Humans digest the food they eat without thinking due to our autonomic nervous system (Crash Course, 2012).  In humans, digestion starts in the mouth (Crash Course, 2012). When we take a bite of food and chew it with our teeth it breaks food down into smaller pieces (Crash Course, 2012).  An enzyme in our saliva breaks down starch and another type of enzyme begins the digestion of fat (Sizer & Whitney, 2014). Food then passes through the esophagus into the stomach (Crash Course, 2012).  The stomach churns food and mixes gastric juices with the food to further breakdown food, turning food into a soupy mixture called chyme (Crash Course, 2012).  The cells within the stomach release gastric juice, which is a strong acid required to stimulate a protein-digesting enzyme and to begin digestion of protein (Sizer & Whitney, 2014). Only a small amount of fat is absorbed in the stomach and it’s the last to leave the stomach (Sizer & Whitney, 2014).  The liver makes bile which aids in the digestion of fats in our diets and the gallbladder stores bile until the body needs it (Sizer & Whitney, 2014).  Food then enters the small intestines where enzymes help to digest carbohydrates, protein, and fat (Sizer & Whitney, 2014). Cells within the small intestines have enzymes on the surface that breaks sugars and starch remains into simple sugars and then they are absorbed (Sizer & Whitney, 2014). Bile breaks down the fat and prepares it for enzyme action (Sizer & Whitney, 2014). The pancreas makes enzymes that break down fat and expels them into the small intestine where fats are split into components and they are then absorbed (Sizer & Whitney, 2014). Enzymes within the small intestines and pancrease break protein into smaller pieces called free amino acids (Sizer & Whitney, 2014).  Only some proteins are absorbed in the small intestines (Sizer & Whitney, 2014). The large intestine takes the undigested proteins, fat, and carbohydrates and expels it in the form of feces through the rectum (Sizer & Whitney, 2014).

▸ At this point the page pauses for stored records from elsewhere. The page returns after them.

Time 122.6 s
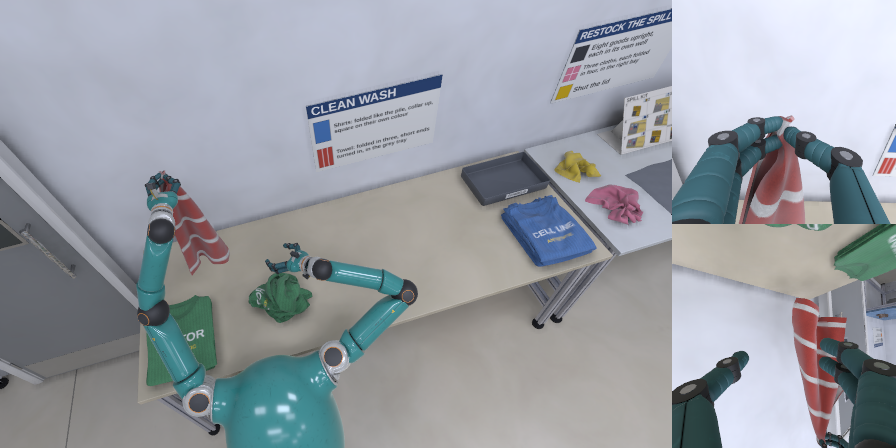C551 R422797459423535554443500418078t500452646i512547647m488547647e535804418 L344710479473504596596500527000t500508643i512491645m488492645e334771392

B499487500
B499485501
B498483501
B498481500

Macronutrients and Micronutrients

Vitamins, minerals and water are considered micronutrients because we only need them in small amounts (Sizer & Whitney, 2014). Water is one of the essential nutrients (Sizer & Whitney, 2014). Vitamins and minerals are regulators.  Vitamins  and minerals assist in all of our bodies processes such as food digestion, muscles movement, waste disposal, growth of new tissues, repair wounds, attain energy from carbohydrate/fat/protein and are included in every other process that maintains life (Sizer & Whitney, 2014). Carbohydrates, proteins, and fats are considered macronutrients because they are energy-yielding and we need larger amounts in our diets (Sizer & Whitney, 2014). Macronutrient intake has an effect on sleep.  High carbohydrate ingestion is linked with shorter wake times (Lindseth & Murray, 2016). High fat ingestion is associated with better quality sleep (Lindseth & Murray, 2016). Macronutrient also provides materials that shaped/forms parts of working body tissues (Sizer & Whitney, 2014).